Back Pain Prevention Tips
Back Pain – even the mention of it starts to send prickles of discomfort up the spine. Back Pain is one of the most uncomfortable, inconvenient, and downright painful types of injuries that can befall a person. If you don’t have back pain yet and want to keep it that way? Trying these techniques that we here at Doctors Pain Relief Systems suggest will help prevent back pain long before it begins from future injury and discomfort.
When you slouch while your on the computer, telephone or even when texting, you don’t realize the damage your doing to your back and the pain you could be causing. Be sure to work at an ergonomically correct workstation, both at the office and at home, and break up long periods in front of the computer with stretching exercises. If you practice good posture, you will maintain the natural curves of your back and help keep it strong. To practice imagine a line coming down through your body from the ceiling. Your ears, shoulders, hips, and knees should all stack up along that line, with your head stacked directly atop your neck, not jutting forward.
A 2010 review of 40 studies found that smokers have more low back pain than nonsmokers, because smoking reduces blood flow to the spine.
If you wear heels or even flats that have little cushioning, every time your foot strikes concrete, you’ll jar the bones and muscles in your lower back and that can cause lower back pain.
Sit Pretty with Pretty Posture
You should have an office chair that provides good support so that your back is curved like an S, not a C! And about every half hour be sure to get up and walk around for a few seconds to take some of the stress off your back.
You know to always hoist heavy objects using your legs, not your back. But what about a very light object?
The Best way to lift a very light object is to lean over it, slightly bend one knee, and extend the other leg behind you.
Downsize your pillows
Sleeping with two or three pillows under your neck can strain your muscles. Downsize to one nice soft pillow!

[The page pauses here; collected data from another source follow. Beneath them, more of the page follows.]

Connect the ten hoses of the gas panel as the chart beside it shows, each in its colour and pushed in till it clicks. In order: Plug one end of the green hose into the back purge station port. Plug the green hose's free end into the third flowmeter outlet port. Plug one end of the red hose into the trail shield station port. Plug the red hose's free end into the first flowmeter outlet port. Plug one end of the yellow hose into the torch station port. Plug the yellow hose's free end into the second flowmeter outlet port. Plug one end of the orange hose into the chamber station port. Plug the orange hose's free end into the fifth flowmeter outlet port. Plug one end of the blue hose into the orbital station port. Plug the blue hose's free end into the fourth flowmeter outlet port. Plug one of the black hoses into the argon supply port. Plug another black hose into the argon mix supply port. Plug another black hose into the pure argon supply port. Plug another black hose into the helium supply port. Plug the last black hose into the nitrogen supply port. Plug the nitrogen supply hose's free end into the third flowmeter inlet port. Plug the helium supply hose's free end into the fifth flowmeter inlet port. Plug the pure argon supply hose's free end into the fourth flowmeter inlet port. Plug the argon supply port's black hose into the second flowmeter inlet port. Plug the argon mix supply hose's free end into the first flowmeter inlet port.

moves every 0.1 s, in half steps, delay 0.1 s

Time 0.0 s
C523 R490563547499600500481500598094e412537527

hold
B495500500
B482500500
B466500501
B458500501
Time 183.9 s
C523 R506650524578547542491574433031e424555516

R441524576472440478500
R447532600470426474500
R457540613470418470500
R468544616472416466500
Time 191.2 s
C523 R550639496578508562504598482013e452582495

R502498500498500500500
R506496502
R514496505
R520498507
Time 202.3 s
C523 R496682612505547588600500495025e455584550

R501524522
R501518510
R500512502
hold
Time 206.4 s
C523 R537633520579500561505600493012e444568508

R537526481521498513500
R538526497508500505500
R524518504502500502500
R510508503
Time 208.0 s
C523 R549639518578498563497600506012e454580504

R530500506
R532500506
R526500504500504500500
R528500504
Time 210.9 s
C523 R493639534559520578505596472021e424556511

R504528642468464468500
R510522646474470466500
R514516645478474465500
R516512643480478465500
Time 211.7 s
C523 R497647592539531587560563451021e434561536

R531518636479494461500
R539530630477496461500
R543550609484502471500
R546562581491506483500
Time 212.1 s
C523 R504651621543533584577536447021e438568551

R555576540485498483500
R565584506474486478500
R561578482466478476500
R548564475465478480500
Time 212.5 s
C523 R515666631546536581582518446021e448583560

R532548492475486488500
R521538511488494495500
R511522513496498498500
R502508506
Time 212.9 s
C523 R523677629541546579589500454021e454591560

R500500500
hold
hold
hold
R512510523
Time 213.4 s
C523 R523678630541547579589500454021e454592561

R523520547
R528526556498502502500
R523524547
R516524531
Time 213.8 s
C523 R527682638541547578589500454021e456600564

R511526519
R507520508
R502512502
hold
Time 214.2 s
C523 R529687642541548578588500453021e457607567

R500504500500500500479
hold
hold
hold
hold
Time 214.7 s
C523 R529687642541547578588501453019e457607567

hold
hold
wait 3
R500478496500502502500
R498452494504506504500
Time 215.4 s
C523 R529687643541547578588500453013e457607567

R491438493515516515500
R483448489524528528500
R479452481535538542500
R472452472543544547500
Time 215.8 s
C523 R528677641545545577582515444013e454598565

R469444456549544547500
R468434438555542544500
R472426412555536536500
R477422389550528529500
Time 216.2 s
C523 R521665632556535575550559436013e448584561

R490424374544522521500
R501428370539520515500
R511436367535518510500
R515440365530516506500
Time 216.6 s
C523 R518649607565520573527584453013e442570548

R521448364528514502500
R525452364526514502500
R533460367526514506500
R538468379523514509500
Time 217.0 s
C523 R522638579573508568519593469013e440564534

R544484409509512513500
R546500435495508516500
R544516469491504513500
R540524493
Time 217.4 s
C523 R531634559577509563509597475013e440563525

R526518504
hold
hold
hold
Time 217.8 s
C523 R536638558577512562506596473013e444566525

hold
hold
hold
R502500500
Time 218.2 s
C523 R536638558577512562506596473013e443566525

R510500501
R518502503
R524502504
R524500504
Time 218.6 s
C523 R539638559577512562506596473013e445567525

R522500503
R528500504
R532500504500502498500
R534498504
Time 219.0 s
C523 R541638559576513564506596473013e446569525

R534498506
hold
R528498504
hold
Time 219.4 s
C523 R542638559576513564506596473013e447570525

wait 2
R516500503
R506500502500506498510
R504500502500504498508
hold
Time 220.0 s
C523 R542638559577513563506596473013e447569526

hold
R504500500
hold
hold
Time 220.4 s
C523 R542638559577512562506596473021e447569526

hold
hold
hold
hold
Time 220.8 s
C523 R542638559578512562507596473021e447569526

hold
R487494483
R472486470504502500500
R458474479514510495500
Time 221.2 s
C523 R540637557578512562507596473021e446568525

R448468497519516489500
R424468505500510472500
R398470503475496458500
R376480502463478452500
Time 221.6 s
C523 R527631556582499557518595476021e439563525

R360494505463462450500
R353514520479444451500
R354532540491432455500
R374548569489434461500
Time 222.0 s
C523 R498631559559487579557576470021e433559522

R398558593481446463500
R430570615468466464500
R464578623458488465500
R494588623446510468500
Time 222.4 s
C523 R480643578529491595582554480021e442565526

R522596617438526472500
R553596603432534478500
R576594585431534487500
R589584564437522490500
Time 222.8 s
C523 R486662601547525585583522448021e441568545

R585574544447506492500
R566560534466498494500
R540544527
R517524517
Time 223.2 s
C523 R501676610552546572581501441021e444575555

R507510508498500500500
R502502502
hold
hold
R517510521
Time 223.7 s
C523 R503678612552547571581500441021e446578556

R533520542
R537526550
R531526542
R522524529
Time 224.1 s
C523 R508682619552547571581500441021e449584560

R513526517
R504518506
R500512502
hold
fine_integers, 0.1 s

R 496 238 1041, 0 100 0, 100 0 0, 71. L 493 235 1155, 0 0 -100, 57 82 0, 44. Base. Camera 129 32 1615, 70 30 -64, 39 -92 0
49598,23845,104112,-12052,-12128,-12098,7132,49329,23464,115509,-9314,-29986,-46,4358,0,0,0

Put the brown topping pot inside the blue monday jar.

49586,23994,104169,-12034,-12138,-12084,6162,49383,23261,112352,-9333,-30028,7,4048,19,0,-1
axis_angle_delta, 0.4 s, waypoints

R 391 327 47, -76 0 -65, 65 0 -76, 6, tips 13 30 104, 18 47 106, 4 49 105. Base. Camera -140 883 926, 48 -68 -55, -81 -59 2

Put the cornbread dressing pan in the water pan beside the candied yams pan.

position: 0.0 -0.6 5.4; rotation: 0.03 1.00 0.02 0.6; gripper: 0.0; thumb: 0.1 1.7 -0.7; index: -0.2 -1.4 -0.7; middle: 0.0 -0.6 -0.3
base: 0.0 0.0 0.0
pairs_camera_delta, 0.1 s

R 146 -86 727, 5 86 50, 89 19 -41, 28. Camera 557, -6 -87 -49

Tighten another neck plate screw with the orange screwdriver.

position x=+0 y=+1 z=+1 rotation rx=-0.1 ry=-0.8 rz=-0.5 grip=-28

Choosing a great exercise plan for strengthening the muscles around your spine is probably the most important and helpful tip we can give you to prevent injury. By building these muscles over time, your back will be able to handle stress with more durability and will greatly decrease your chance for injury. In fact, although it sounds less than pleasant, it is also good to continue to try to do some light exercise and stretching when you are in pain, depending on the source of pain. We always recommend Doctors Pain Relief Systems, it’s designed to help strengthen the muscles around your spine and we’ve taken the 3 most common postural imbalances and created individual plans for each imbalance. So whatever your specific postural imbalance is… you’ll now have an exact Blueprint to follow that’ll help eliminate your back pain, not just temporarily… but possibly forever!
Drink Plenty Of Water
Since our bodies are roughly 70% water, keeping ourselves hydrated means that we are more fluid, rather than rigid. Hydration also increases the height of the disks in our backs so that they are better prepared for shock absorption. Be sure to drink plenty of water!